4.2.2. Streaking Metrics

The streaking metrics are sensitive to detector-to-detector non-uniformity (streaking) [10,24,25], and are therefore used for detector comparison. It can be described as follows:

$$streakin{g}_i=\frac{\left|Mea{n}_i-\frac{1}{2}\left(Mea{n}_{i-1}+Mea{n}_{i+1}\right)\right|}{\frac{1}{2}\left(Mea{n}_{i-1}+Mea{n}_{i+1}\right)}\times 100$$

(21)

where $Mea{n}_i$ is the mean value of the $i$-th detector. The lower the streaking metrics, the more uniform the image.

4.2.3. Improvement Factor (IF)

To quantitatively evaluate the correction effects discussed above, the IF [26,27] was applied to the corrected image. It is defined as follows:

$$d_R\left[i\right]={\mu }_{IR}\left[i\right]-{\mu }_I\left[i\right]$$

(22)

$$d_E\left[i\right]={\mu }_{IE}\left[i\right]-{\mu }_I\left[i\right]$$

(23)

$$IF=10 {log}_{10}\left[\frac{{{\displaystyle \sum }}_i{d}_R^2\left[i\right]}{{{\displaystyle \sum }}_i{d}_E^2\left[i\right]}\right]$$

(24)

where ${\mu }_{IR}\left[i\right]$ and ${\mu }_{IE}\left[i\right]$ are the mean values of the $i$-th detector in the raw and corrected images, respectively. ${\mu }_I\left[i\right]$ is the curve obtained by low-pass filtering of ${\mu }_{IE}\left[i\right]$. The greater the IF, the higher the quality of the image.

4.2.4. Structural Similarity Index (SSIM)

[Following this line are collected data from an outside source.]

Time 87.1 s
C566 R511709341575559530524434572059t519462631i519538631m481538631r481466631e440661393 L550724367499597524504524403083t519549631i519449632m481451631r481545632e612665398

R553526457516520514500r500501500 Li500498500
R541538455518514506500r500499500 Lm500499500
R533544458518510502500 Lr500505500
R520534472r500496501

Structural similarity theory holds that images are highly structured (i.e., there is a strong correlation between pixels), particularly the pixels closest to each other in the image domain. Because it is based on structural similarity theory, the SSIM [28] defines structural information from the perspective of image composition as luminance, contrast, and structural similarity. The average value is used to estimate luminance, the standard deviation approximates contrast, and covariance is used to determine the degree of structural similarity. The mathematical model is calculated as follows:

$$\mathrm{SSIM}\left(IR,IE\right)=\frac{\left(2{\mu }_{IR}{\mu }_{IE}+c_1\right)\left(2{\sigma }_{IRIE}+c_2\right)}{\left({\mu }_{IR}^2+{\mu }_{IE}^2+c_1\right)\left({\sigma }_{IR}^2+{\sigma }_{IE}^2+c_2\right)}$$

(25)

where ${\mu }_{IR}$ and ${\mu }_{IE}$ are the mean values of the raw and corrected images, respectively. ${\sigma }_{IR}$ and ${\sigma }_{IE}$ are the variance values of the raw and corrected images, respectively. ${\sigma }_{IRIE}$ is the covariance of the raw and corrected images, $c_1={\left(k_{1}L\right)}^2$, $c_2={\left(k_{2}L\right)}^2$ are two stabilizing variables, $L$ is the range of the image, and $k_1=0.01$, $k_2=0.03$ are default values. The result of SSIM is a decimal number between −1 and 1. If the result is 1, it indicates that the two image data being compared are consistent.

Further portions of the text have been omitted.